Hablamos de McMuffins y os cuento mis penas como si fueseis el psicólogo. Nota: Archivo Este texto forma parte de la primera temporada de la newsletter "Vivir del cuento y no mo...

Hablamos de McMuffins y os cuento mis penas como si fueseis el psicólogo.


Nota: Archivo

Este texto forma parte de la primera temporada de la newsletter "Vivir del cuento y no morir en el intento". En diciembre de 2022 Revue, el servicio que alojaba la newsletter, cerró. Lo conservo aquí como archivo histórico.

Mi madre suele reírse diciendo que soy "excesivo en todas mis expresiones".

Dejando de lado el hecho de esto pueda o no acarrearme miles de euros en terapia en un futuro, la realidad es que tiene razón. Soy un poco así. Soy de hacerlo todo a lo bestia, a destiempo y a trompicones. Y a ser posible, autolesionándome por el camino.

Recuerdo una vez que volvíamos de fiesta a una hora intempestiva. Mi cuerpo quebrado por la early-onset resaca, mis pies exhaustos pidiendo clemencia.

Mi estómago clamando venganza en forma de fast food.
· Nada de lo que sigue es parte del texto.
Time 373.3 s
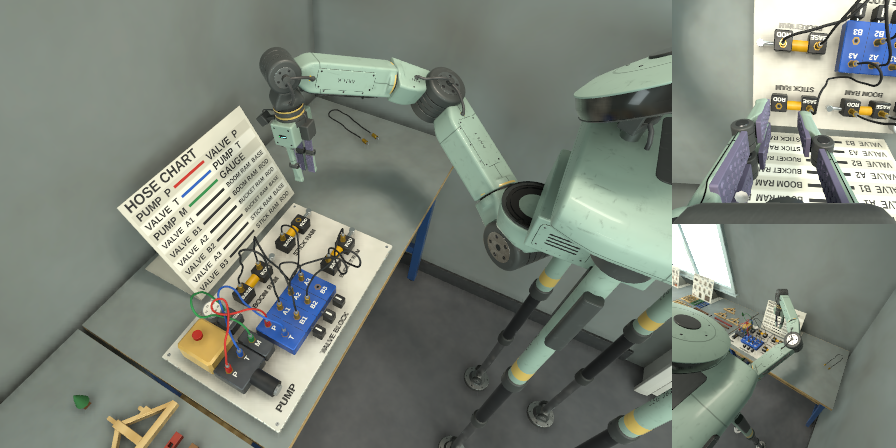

El objetivo: McDonalds, abierto 24h. Sí, ya sé que hablo mucho del McDonalds aquí. Es que el tío Ronald y yo venimos de lejos.

He cagado mucho sésamo, podríamos decir.

Volviendo al anécdota, llamé a mis pies a orden y marchamos la larga noche hasta el McDonalds cerca de la estación, donde más tarde cogeríamos el tren hacia casa.

Estaba cerrado. No era 24h. Faltaba una hora para abrir. Horror.

Convencido de estacarme un buen trozo de sucedáneo de vaca resolví esperar pacientemente. Los minutos eran lentos y la ansia por saborear ketchup y pepinillos crecía sin límite.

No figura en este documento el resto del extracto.